MSG. The gang of three. Laura, our fourth, is striving every day to catch up with the big girls. She's been walking and talking much more than any 14-month-old ought.

Sarah Olivia, the first of our daughters to wait awhile for her name, is as sweet as a girl whose name means "princess" should be. She's a classic middle child in her peacemaking and easygoing manner, but she's possessed of plenty of spunk and creativity of her own. Don't touch that girl's watercolors... I'm just sayin'.

Maybe it's because she waited for her name, but she's 100 percent her own girl. Never one to be swayed by popular opinion, she's quick to beat us all in Scrabble with a 46-point use of the word "moron," which of course is off-limits in conversation but does exist in the Scrabble universe... and in strategy games: she's the one to make the important chess sacrifice with a perfect poker face only to erupt in giggles as she goes in for the checkmate.

Sarah's been facing some health struggles. She has a form of anemia called Thalessemia. It's chronic and usually not a hindrance to her daily life. But these past weeks, and maybe months, she's dealt with pneumonia and now some new symptoms that have precipitated a slew of tests. She thinks her blood as it's drawn looks like root beer. She entertains the phlebotomist and me. She can barely walk back to the car.

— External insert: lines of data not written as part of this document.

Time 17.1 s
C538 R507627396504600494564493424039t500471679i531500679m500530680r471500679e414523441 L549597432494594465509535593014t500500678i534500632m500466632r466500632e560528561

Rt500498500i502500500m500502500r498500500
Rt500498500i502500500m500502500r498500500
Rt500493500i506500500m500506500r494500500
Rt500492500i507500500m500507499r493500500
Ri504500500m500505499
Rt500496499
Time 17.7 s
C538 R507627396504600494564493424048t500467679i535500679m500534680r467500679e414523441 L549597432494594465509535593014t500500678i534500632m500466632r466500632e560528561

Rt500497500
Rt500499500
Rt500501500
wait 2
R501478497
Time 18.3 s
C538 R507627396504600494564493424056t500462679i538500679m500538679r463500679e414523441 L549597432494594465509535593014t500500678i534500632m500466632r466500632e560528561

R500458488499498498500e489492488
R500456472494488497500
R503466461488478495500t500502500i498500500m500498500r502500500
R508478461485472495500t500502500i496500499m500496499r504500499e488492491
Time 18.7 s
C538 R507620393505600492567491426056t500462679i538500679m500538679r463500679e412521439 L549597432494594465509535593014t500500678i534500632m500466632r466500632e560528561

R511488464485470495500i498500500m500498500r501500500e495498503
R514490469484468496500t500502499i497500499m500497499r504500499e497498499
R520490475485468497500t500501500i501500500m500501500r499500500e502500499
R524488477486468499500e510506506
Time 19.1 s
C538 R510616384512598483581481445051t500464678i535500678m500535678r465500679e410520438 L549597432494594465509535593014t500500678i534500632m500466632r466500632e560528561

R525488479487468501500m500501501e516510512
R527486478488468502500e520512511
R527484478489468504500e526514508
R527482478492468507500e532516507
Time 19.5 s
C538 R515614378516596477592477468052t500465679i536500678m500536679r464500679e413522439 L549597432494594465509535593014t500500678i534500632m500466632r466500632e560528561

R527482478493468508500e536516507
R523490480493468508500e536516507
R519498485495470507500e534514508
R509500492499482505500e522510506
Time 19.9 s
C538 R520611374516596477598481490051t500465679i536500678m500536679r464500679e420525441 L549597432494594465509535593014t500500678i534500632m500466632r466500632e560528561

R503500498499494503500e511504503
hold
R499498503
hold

So we wait for test results and we pray that the news will be good. We save our energy for a trip to the General Store to celebrate her best friend's birthday with ice cream cones. We try not to hold our breath when we have the odd quiet moment. We realize the nurse can make or break our day with how long she pauses between words.

Tomorrow holds more tests. Today holds some pizza, homemade, and some Scrabble. And a lot of prayer.